CKG Project Report

CKG can easily generate automated statistical reports using data linked to existing projects in the graph database. These reports can be generated once the experimental data are uploaded.

../_images/reports.png

The sequence of analyses shown in the report is based on configuration files associated to each data type available. CKG has default configuration files for the currently integrated data types - clinical, proteomics, phosphoproteomics and interactomics datasets.

Users can build customized analytical pipelines by defining their own configuration files. Details on how to build these configuration files can be found in section Define data analysis parameters.

When a Report is generated, users will be able to access this report either through CKG app or programmatically for instance through a Jupyter notebook (see Access Project Report notebook).

CKG app Report

To generate a report for a specific project all the data for the project needs to be uploaded into the Knowledge Graph database. When uploading data into CKG through the Data Upload page (see Upload project experimental data), users will be given the option to generate the report.

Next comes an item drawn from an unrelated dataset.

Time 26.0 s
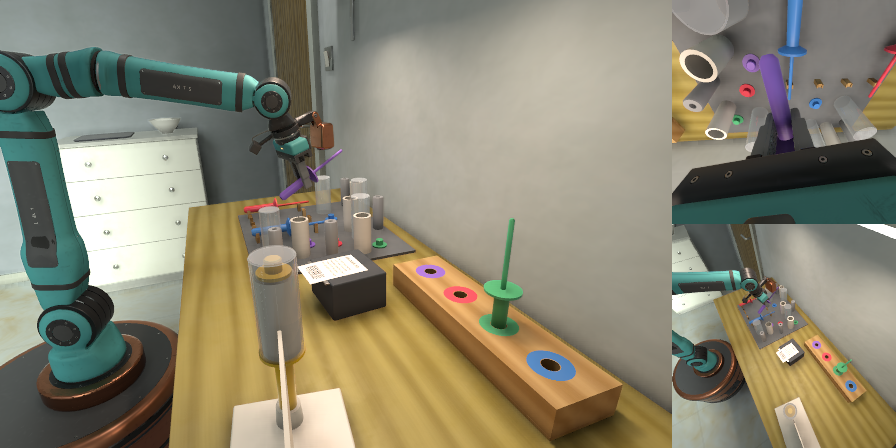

../_images/reports_generate_from_upload.png

Users will be able to generate reports for the available projects or have access to the already generated reports from the Home page where they will see links to several projects in the database or they will be able to search for a specific project in a dropdown menu and by selecting a project, a button to generate/access the project report will be created.

../_images/reports_available_projects.png

When accessing a report, if the report was not previously generated CKG will run all the default analyses defined in the configuration files (Define data analysis parameters). If the report was already generated, CKG will just load the latest report and show the date when it was created.

../_images/reports_date_generated.png

Reports can be downloaded using the download button. This will generate a compressed folder (zip) with all the analysis and visualization generated by CKG. Also, the download will include the configuration files used to generate those results, which can be reused to reproduce or replicate the project.

../_images/reports_download.png

Note

Network visualizations are stored in 3 different formats: json, node and edge tables and GML (compatible with Cytoscape).

Report structure

A project report is divided into multiple tabs with one with some project information and other with analysis results for each dataset available (i.e. clinical, proteomics).

../_images/reports_tabs.png

Project Info Tab

The project info tab contains details about the project that were specified upon creation and a similarity analysis comparing it with other existing projects in the Knowledge Graph. This comparison is at the proteomics level and measured with 2 distinct similarity scores:

  • Correlation: Pairwise Pearson correlation coefficient (cutoff=0.5)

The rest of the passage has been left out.